Hal-hal yang Perlu Dicatat Jika Ingin Pernikahan Bahagia

Berdasarkan prinsip-prinsip pernikahan di atas oleh Bu Nyai Yulianti kembali menegaskan dan meringkas antara lain taaruf, khitbah, perjanjian pernikahan, taqlid talak dan akad.

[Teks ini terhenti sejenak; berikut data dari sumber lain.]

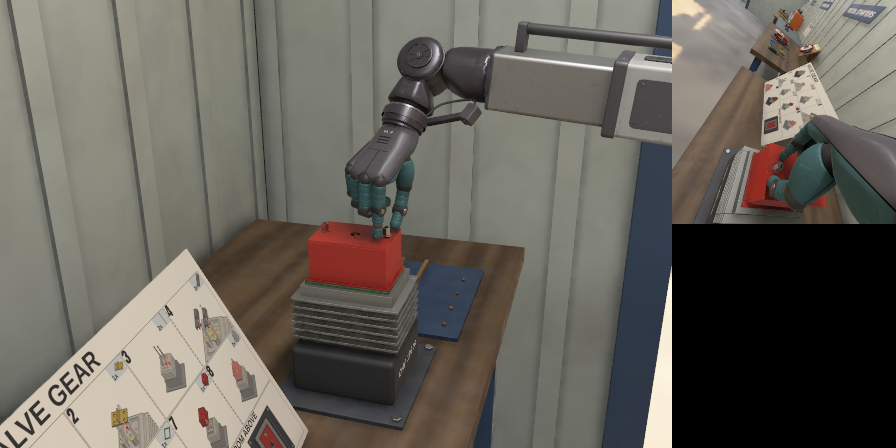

Ainul Luthfia Al Firda by Ainul Luthfia Al Firda
21 April 2021
in Keluarga
A A
0
Pernikahan

Pernikahan

5
SHARES
229
VIEWS
Share on FacebookShare on TwitterShare on Whatsapp

Mubadalah.id – Mengutip perkataan Kiai Faqih dalam pembukaan ngaji Manba’ussa’adah menjelaskan bahwa pernikahan menjadi bagian dari kebahagian dan oleh sebab itu sebagi insan kita wajib mempersiapkannya sebaik mungkin. Pada pertemuan ke empat ini kajian Manba’ussa’adah menjelaskan secara eksplisit tentang bekal serta persiapan pernikahan.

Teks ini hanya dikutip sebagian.